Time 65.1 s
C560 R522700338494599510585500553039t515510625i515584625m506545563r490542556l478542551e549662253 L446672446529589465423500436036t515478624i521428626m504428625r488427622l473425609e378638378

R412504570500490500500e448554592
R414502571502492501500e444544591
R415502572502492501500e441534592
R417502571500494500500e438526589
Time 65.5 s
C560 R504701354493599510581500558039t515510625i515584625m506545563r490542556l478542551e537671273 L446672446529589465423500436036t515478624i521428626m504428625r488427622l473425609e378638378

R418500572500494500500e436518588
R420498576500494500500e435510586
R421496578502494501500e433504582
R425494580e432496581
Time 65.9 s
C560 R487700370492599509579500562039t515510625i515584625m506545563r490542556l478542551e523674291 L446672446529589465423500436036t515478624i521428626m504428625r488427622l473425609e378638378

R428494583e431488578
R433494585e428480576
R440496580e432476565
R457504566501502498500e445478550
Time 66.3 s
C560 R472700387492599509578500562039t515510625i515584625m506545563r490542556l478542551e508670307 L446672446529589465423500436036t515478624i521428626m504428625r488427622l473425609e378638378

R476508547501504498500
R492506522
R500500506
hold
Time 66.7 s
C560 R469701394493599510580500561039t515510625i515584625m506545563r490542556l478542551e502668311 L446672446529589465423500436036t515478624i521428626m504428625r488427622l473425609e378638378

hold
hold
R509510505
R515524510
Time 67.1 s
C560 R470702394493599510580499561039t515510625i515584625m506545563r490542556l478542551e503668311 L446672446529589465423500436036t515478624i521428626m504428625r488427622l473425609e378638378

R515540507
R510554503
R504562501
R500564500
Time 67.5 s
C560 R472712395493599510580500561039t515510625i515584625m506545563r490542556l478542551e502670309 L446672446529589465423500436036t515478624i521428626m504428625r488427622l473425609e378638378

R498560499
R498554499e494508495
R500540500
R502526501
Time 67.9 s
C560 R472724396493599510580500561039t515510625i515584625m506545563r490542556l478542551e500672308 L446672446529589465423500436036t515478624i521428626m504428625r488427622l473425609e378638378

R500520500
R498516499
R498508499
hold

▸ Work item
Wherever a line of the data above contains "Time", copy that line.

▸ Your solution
Time 65.1 s
Time 65.5 s
Time 65.9 s
Time 66.3 s
Time 66.7 s
Time 67.1 s
Time 67.5 s
Time 67.9 s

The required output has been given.